William Kingsford (23 December 1819 – 29 September 1898) was an English-born Canadian historian. Born in London, England, served in the army, and went to Canada, where he was engaged in surveying work. He was a self-taught historian, and one of the first to use the archives being gathered in Ottawa. He is best known for his History of Canada in 10 volumes (1887-1898), which was widely read by the upper middle class, as well as Anglophone teachers, despite its poor organization and pedestrian writing style. Kingsford believed that the Conquest of New France guaranteed victory for British constitutional liberty and that it ensured material progress. He assumed the assimilation of French Canadians into a superior British culture was inevitable and desirable, for he envisioned Canada as one nation with one anglophone population.
Born on 23 December 1819 in the parish of St. Lawrence Jewry, London, he was the son of William and Elizabeth Kingsford of Lad Lane. Educated at Nicholas Wanostrocht's school in Camberwell, he was articled at an early age to an architect. He then enlisted in the 1st Dragoon Guards, aged 16. He went with his regiment to Canada in 1837, became sergeant, and in 1840, through the influence of his friends at home, obtained his discharge, despite an offer by Sir George Cathcart, colonel of the regiment, to procure a commission for him.
Entering the office of the city surveyor of Montreal in 1841, Kingford qualified in due course as civil engineer, and obtained the position of deputy city surveyor, a post which he held for three years. He resigned to begin the publication of the Montreal Times, in company with Murdo McIver. Two years later he entered the public works department, and among other undertakings made a new survey of the Lachine Canal.
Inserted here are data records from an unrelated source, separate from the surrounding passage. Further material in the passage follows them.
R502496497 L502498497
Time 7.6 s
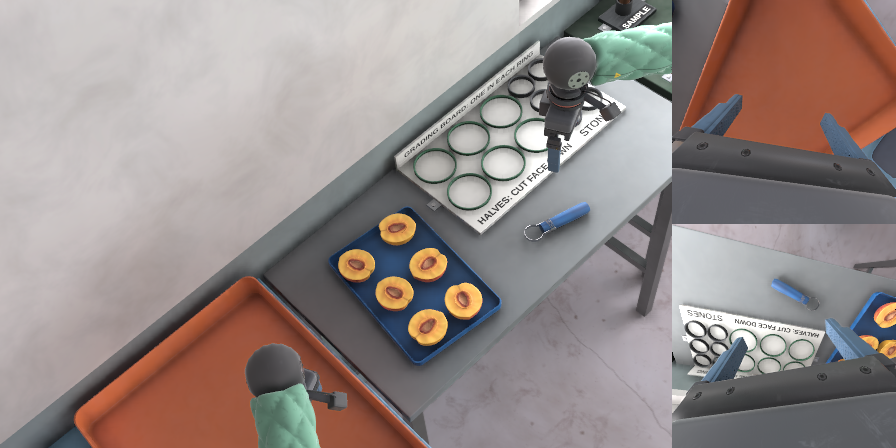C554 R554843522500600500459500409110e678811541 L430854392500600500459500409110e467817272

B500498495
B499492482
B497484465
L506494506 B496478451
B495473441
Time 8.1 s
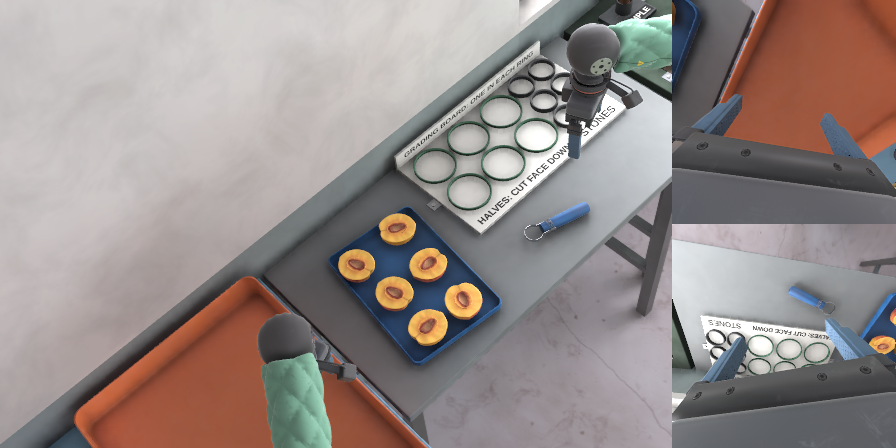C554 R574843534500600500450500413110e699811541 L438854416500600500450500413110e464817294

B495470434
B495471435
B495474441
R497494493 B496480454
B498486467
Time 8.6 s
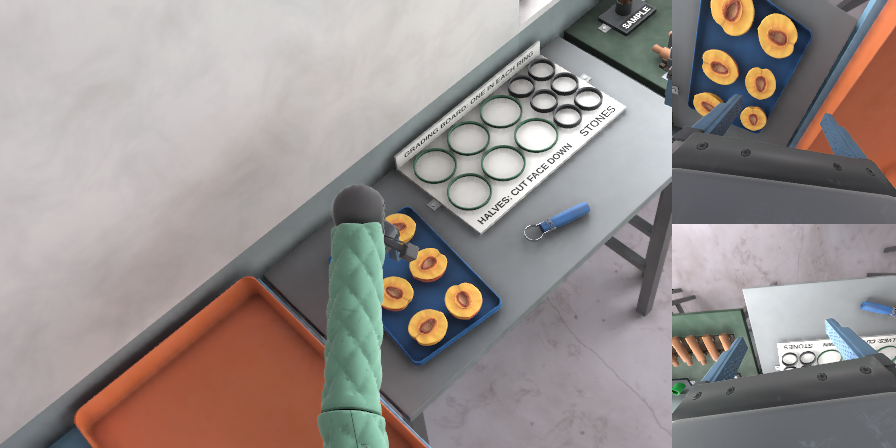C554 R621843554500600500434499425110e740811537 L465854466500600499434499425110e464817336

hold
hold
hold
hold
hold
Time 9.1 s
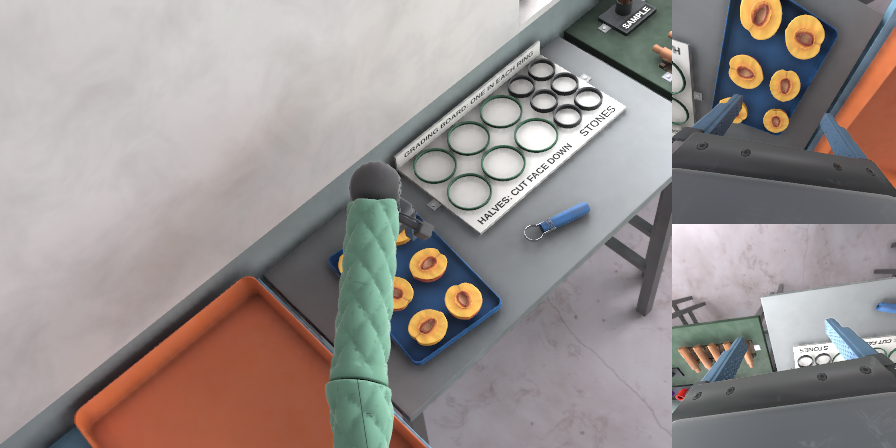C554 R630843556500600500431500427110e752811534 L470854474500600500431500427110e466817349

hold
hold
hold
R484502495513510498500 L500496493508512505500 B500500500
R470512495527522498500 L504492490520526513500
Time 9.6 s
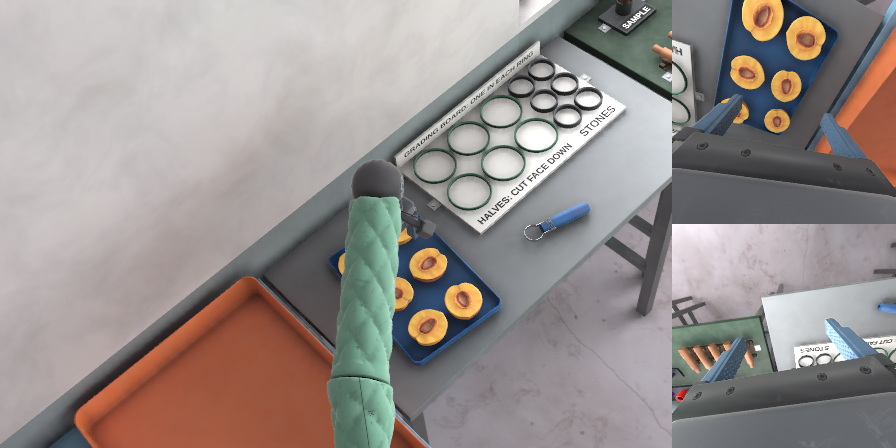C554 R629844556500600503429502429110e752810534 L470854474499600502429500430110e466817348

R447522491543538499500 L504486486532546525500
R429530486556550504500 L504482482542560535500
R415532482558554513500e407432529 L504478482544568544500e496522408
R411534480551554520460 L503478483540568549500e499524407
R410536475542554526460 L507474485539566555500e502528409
In 1849 Kingsford was engaged in the construction of the Hudson River Railroad in the state of New York, and in 1851 went to Panama as assistant engineer to J. J. Campbell, who was then building the Panama Canal Railway. Returning to Canada in 1853, he surveyed for the Grand Trunk Railway the tracks from Montreal to Vaudreuil, from Montreal to Cornwall, Ontario, from Brockville to Rideau, and, under A. M. Ross, who had the construction of the work in charge, laid down the lines of the Victoria Bridge.